In unix systems, tar is a widely used tool to package and compress files, tar always spends a lot of time on compression, because the programs it used don’t support multi-thread computing, but tar supports we use specified program to compress file(s), which means we can use the programs support multi-thread programming to compress files with higher speed!
From the manual:
-I, –use-compress-program PROG
filter through PROG (must accept -d)
3 Tools for parallel compression I will use today:
- gz: pigz
- bz2: pbzip2
- xz: pxz
Originally commands to tar with compression:
- gz: tar -czf tarball.tgz files
- bz2: tar -cjf tarball.tbz files
- xz: tar -cJf tarball.txz files
- gz: tar -I pigz -cf tarball.tgz files
- bz2: tar -I pbzip2 -cf tarball.tbz files
- xz: tar -I pxz -cf tarball.txz files
I am going to use linux kernel v3.18.6 as sample and threw the whole directory on ramdisk to compress them and compare the difference!

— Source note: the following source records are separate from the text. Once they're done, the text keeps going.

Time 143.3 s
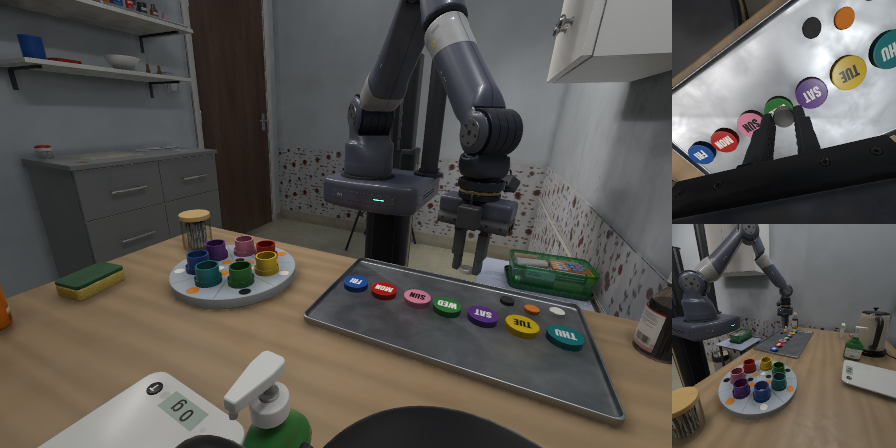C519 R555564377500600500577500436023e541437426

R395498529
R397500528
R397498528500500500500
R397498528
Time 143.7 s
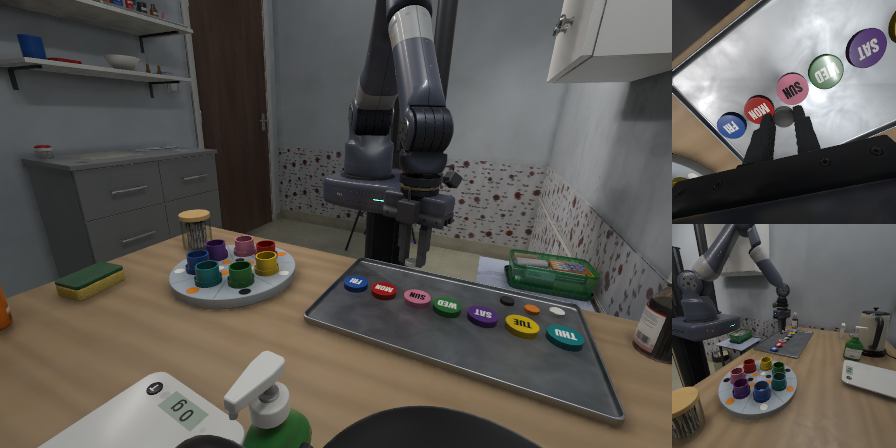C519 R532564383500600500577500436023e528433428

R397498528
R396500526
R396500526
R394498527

(PS: CPU is Intel(R) Xeon(R) CPU E3-1220 V2 @ 3.10GHz, 4 cores, 4 threads, 16GB ram)
. gzip bzip2 xz
Single-thread 17.466s 50.004s 3m54.735s
Multi-thread 4.623s 13.818s 1m10.181s
How faster ? 3.78x 3.62x 3.34x
Because I didn’t specify the parameter, just let them decide the default compress level, so the space they used may be a little bit different, but we still can add parameter(s) like this:
-9 to increase the compress level, the result will become 81020940 bytes but not 84479960 bytes, so we save more 3.3 mega bytes! (also spent 40 more secs)
Very useful for me!